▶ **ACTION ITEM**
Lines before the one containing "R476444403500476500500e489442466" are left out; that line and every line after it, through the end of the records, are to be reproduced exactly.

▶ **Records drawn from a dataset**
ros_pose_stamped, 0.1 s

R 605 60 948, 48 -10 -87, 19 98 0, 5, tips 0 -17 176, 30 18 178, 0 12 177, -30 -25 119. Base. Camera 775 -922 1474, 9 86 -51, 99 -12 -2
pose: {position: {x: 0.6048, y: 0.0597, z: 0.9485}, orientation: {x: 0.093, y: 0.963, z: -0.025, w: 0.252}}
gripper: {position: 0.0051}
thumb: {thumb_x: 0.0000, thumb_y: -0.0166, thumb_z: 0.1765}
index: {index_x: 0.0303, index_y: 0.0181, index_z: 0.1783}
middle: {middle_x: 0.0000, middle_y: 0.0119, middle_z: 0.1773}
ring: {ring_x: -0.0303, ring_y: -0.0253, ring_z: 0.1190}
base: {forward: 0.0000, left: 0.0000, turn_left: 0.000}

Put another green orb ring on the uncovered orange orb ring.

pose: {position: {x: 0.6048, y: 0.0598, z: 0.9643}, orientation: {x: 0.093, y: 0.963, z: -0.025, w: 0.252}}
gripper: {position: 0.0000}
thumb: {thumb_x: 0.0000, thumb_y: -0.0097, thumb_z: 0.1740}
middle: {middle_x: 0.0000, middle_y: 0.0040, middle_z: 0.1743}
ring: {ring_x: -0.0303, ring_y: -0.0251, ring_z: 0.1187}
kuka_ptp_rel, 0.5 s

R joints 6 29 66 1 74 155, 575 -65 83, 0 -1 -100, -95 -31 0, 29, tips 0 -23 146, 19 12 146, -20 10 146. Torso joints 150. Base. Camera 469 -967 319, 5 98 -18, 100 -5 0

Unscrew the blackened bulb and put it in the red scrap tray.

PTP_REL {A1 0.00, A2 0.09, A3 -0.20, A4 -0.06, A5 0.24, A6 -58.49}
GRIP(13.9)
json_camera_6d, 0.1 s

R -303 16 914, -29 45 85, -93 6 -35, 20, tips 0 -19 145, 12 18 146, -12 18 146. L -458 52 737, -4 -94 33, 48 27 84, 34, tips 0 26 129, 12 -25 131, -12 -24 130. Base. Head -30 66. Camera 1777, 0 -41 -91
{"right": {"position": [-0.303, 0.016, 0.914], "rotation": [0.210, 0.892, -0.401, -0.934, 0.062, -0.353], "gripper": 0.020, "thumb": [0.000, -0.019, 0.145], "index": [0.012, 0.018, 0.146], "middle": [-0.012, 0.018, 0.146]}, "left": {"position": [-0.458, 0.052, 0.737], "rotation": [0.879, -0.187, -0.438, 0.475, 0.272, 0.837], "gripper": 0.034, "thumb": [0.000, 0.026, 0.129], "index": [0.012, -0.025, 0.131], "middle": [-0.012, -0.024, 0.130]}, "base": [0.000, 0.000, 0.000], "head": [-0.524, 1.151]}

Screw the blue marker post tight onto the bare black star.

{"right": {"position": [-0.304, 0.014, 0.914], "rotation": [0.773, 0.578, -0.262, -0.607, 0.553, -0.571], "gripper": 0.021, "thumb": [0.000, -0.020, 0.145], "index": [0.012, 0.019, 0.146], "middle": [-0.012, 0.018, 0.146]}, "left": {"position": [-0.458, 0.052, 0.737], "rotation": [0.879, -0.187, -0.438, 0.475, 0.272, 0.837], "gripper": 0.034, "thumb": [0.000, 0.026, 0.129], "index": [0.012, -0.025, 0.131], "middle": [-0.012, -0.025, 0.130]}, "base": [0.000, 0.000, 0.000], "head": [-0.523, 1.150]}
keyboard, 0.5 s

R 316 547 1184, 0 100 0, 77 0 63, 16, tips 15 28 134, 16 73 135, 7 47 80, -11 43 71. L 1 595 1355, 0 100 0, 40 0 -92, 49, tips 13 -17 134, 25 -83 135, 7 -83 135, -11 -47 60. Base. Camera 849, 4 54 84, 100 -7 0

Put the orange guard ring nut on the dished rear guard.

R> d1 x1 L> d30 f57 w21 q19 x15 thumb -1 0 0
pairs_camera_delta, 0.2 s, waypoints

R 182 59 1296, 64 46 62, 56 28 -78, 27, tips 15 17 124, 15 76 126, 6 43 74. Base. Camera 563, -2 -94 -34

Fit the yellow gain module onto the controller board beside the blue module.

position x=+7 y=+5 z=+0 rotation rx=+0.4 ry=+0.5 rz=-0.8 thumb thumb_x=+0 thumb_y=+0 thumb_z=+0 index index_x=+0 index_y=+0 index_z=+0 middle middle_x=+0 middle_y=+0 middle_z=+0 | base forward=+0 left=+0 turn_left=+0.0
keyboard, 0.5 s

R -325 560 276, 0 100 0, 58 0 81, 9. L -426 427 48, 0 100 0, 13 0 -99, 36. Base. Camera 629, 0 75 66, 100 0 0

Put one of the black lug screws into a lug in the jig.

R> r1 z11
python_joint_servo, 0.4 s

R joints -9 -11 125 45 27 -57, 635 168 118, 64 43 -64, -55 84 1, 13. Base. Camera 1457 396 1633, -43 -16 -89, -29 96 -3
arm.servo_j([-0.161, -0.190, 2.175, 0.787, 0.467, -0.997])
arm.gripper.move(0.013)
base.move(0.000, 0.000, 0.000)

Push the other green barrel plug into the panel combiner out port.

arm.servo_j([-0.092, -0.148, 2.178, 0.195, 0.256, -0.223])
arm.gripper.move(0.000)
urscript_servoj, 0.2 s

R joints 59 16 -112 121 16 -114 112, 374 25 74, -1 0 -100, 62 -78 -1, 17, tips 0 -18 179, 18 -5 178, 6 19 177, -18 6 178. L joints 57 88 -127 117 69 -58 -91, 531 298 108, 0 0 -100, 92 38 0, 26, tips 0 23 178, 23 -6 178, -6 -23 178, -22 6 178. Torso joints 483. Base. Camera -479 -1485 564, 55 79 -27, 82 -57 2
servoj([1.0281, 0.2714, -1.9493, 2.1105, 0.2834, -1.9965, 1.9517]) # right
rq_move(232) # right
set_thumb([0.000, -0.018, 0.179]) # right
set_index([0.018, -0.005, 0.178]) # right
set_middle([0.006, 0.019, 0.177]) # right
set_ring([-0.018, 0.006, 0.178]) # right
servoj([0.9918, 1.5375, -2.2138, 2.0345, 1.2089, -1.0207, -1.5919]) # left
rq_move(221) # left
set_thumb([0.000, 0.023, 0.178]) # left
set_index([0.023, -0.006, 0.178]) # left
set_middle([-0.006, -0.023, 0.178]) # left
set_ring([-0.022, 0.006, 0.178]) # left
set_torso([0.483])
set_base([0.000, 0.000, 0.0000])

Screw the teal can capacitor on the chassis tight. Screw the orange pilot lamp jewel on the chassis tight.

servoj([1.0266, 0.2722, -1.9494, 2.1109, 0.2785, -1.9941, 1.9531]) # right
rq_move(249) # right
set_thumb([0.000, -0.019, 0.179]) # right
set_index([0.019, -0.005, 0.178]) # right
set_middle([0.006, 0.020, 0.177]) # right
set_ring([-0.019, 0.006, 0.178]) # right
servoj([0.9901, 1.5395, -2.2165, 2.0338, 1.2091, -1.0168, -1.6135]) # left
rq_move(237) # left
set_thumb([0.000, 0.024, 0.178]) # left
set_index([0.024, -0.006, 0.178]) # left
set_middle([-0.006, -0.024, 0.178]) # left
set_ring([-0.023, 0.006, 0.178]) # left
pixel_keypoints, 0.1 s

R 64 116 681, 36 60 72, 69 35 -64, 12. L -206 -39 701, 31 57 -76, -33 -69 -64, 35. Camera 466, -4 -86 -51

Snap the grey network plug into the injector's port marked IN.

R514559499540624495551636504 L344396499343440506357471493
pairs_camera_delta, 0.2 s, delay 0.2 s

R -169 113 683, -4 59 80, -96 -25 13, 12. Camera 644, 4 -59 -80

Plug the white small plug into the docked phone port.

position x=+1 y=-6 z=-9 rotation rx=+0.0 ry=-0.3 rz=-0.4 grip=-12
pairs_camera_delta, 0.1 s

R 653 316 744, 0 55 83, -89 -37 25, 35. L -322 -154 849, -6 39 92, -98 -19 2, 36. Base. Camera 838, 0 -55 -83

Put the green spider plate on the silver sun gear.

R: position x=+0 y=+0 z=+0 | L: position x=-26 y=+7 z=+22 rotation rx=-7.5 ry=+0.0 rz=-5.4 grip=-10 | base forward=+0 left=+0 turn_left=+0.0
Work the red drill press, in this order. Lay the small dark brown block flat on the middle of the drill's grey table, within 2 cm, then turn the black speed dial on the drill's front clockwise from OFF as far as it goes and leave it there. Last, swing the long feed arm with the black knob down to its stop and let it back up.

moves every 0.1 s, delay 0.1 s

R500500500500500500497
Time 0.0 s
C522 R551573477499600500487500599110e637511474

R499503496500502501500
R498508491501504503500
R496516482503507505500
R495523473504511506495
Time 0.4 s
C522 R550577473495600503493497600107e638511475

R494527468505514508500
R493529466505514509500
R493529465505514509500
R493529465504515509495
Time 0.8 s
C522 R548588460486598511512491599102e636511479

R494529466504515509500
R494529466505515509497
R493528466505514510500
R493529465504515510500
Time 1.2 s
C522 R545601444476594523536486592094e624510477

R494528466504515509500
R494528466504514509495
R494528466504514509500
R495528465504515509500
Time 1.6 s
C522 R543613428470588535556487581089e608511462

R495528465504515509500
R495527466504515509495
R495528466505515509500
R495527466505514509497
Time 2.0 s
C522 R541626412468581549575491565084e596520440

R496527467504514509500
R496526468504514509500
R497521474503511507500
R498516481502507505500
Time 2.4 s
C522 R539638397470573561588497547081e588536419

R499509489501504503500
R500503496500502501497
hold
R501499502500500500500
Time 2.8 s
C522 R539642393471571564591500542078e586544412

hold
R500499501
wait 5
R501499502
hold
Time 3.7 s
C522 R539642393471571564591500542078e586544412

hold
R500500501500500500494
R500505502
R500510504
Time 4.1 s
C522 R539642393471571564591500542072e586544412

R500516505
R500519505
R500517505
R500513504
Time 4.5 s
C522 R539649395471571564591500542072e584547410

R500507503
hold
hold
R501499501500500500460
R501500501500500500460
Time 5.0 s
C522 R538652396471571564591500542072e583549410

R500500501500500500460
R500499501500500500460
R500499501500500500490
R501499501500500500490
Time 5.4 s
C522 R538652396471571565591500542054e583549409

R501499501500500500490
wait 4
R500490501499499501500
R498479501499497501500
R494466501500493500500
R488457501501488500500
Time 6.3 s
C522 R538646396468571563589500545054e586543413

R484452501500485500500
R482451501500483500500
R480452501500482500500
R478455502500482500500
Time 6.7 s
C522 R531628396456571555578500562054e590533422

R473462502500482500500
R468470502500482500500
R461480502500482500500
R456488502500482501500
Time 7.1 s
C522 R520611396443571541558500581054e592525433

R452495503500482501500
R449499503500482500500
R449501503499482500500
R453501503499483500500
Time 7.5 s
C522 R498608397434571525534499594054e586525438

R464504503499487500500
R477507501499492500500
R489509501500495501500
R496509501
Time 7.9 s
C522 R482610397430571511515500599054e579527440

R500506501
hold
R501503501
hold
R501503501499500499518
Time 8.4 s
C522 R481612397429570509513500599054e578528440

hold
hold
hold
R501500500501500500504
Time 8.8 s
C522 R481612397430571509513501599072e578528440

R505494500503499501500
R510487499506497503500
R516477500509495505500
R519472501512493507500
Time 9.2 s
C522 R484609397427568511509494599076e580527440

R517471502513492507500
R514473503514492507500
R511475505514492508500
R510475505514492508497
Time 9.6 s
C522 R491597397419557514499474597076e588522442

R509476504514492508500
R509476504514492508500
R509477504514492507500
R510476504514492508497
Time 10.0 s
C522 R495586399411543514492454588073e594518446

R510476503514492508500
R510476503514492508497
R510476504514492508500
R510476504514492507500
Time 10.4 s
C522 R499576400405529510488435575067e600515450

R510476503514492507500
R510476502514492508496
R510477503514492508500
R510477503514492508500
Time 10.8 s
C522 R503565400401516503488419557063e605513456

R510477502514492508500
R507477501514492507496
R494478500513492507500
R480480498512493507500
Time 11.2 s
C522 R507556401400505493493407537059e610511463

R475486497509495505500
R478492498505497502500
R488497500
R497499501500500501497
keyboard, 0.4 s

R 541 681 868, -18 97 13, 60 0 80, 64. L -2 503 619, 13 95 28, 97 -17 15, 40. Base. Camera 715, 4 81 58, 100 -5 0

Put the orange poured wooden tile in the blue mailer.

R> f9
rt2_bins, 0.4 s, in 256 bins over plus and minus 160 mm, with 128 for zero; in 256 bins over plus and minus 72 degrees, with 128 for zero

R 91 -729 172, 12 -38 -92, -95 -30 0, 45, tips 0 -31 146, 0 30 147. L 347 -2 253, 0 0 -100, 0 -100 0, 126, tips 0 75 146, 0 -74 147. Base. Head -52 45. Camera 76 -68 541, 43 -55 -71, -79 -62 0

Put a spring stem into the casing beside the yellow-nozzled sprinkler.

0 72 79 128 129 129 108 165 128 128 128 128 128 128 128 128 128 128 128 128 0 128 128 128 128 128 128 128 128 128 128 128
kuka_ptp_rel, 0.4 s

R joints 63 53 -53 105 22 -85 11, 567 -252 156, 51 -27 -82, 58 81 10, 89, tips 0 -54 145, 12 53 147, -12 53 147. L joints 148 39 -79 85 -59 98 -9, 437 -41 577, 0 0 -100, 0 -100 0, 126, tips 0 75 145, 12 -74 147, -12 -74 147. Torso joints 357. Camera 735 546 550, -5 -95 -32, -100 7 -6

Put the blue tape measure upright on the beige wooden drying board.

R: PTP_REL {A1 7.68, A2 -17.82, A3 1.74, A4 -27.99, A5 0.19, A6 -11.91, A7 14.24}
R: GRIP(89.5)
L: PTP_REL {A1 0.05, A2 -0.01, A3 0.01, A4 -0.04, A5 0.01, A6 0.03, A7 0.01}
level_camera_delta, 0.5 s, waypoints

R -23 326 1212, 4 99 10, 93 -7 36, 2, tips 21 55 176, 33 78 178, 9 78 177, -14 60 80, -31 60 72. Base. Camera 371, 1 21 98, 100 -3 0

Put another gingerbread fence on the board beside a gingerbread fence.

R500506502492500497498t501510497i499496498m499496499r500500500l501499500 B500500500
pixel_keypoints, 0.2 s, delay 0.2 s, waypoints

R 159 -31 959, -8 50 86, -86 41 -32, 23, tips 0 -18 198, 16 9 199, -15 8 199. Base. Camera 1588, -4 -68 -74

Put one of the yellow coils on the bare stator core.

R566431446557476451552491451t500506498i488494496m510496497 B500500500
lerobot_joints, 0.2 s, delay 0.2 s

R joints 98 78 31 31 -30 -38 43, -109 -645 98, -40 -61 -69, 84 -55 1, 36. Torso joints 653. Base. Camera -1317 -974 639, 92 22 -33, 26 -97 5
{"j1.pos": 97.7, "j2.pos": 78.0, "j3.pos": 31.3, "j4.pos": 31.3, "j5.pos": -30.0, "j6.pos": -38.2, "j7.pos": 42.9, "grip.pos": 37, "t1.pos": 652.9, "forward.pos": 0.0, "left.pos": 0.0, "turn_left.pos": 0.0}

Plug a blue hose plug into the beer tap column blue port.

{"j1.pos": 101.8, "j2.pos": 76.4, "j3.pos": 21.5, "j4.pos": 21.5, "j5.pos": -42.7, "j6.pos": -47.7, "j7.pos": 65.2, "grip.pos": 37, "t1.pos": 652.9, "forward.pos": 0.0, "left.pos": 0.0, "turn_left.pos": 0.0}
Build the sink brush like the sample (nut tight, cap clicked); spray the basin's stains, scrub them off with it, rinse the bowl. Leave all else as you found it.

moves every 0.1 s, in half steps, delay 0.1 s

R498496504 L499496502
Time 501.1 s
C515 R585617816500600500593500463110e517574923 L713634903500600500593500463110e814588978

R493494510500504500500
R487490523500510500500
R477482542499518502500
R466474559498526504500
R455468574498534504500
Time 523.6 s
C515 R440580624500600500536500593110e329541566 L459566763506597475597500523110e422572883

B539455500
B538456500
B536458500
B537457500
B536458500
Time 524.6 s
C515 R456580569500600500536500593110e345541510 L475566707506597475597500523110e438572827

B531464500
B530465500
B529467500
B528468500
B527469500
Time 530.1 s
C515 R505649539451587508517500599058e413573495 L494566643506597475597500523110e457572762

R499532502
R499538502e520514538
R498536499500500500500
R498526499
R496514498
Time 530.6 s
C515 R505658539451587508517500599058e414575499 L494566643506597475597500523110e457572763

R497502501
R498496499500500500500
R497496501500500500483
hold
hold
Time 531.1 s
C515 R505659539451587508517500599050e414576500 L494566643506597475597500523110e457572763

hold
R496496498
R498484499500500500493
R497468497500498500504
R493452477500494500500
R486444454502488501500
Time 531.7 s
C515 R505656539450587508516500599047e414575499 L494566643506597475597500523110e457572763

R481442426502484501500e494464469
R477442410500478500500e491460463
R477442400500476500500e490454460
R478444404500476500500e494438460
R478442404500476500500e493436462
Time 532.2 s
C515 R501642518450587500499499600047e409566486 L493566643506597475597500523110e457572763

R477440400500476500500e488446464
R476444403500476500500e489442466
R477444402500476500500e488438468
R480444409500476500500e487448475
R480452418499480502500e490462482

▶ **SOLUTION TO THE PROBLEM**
R476444403500476500500e489442466
R477444402500476500500e488438468
R480444409500476500500e487448475
R480452418499480502500e490462482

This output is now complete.